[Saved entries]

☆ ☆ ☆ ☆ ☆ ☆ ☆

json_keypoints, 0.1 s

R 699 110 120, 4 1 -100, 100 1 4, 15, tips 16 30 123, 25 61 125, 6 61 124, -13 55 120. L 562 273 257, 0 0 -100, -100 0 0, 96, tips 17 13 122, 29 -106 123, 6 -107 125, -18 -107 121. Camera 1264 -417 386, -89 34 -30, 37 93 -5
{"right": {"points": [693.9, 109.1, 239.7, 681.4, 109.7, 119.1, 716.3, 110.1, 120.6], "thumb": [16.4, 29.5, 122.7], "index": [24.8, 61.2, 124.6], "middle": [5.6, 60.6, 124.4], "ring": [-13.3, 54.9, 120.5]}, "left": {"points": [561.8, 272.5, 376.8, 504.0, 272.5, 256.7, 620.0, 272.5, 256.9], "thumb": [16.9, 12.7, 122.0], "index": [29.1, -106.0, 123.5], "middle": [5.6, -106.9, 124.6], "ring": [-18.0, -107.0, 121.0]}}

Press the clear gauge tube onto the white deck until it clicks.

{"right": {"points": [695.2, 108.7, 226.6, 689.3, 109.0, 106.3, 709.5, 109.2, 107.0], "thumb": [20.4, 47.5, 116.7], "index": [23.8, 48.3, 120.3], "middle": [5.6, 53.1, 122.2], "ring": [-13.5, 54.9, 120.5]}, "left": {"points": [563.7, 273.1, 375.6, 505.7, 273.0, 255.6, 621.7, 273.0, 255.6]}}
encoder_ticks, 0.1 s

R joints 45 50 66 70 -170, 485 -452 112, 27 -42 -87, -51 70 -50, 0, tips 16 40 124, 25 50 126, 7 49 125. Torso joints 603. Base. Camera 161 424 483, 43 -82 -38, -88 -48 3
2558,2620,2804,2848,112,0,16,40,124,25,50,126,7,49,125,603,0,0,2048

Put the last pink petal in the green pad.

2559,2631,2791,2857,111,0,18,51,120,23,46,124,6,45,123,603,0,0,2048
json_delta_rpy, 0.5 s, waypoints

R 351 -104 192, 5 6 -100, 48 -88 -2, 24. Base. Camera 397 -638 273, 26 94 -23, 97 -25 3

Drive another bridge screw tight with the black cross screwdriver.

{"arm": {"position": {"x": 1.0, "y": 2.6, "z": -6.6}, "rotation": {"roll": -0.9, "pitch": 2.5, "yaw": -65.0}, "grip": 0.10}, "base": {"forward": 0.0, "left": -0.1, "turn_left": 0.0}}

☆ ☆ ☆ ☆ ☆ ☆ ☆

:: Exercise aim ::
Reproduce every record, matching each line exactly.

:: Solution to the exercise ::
json_keypoints, 0.1 s

R 699 110 120, 4 1 -100, 100 1 4, 15, tips 16 30 123, 25 61 125, 6 61 124, -13 55 120. L 562 273 257, 0 0 -100, -100 0 0, 96, tips 17 13 122, 29 -106 123, 6 -107 125, -18 -107 121. Camera 1264 -417 386, -89 34 -30, 37 93 -5
{"right": {"points": [693.9, 109.1, 239.7, 681.4, 109.7, 119.1, 716.3, 110.1, 120.6], "thumb": [16.4, 29.5, 122.7], "index": [24.8, 61.2, 124.6], "middle": [5.6, 60.6, 124.4], "ring": [-13.3, 54.9, 120.5]}, "left": {"points": [561.8, 272.5, 376.8, 504.0, 272.5, 256.7, 620.0, 272.5, 256.9], "thumb": [16.9, 12.7, 122.0], "index": [29.1, -106.0, 123.5], "middle": [5.6, -106.9, 124.6], "ring": [-18.0, -107.0, 121.0]}}

Press the clear gauge tube onto the white deck until it clicks.

{"right": {"points": [695.2, 108.7, 226.6, 689.3, 109.0, 106.3, 709.5, 109.2, 107.0], "thumb": [20.4, 47.5, 116.7], "index": [23.8, 48.3, 120.3], "middle": [5.6, 53.1, 122.2], "ring": [-13.5, 54.9, 120.5]}, "left": {"points": [563.7, 273.1, 375.6, 505.7, 273.0, 255.6, 621.7, 273.0, 255.6]}}
encoder_ticks, 0.1 s

R joints 45 50 66 70 -170, 485 -452 112, 27 -42 -87, -51 70 -50, 0, tips 16 40 124, 25 50 126, 7 49 125. Torso joints 603. Base. Camera 161 424 483, 43 -82 -38, -88 -48 3
2558,2620,2804,2848,112,0,16,40,124,25,50,126,7,49,125,603,0,0,2048

Put the last pink petal in the green pad.

2559,2631,2791,2857,111,0,18,51,120,23,46,124,6,45,123,603,0,0,2048
json_delta_rpy, 0.5 s, waypoints

R 351 -104 192, 5 6 -100, 48 -88 -2, 24. Base. Camera 397 -638 273, 26 94 -23, 97 -25 3

Drive another bridge screw tight with the black cross screwdriver.

{"arm": {"position": {"x": 1.0, "y": 2.6, "z": -6.6}, "rotation": {"roll": -0.9, "pitch": 2.5, "yaw": -65.0}, "grip": 0.10}, "base": {"forward": 0.0, "left": -0.1, "turn_left": 0.0}}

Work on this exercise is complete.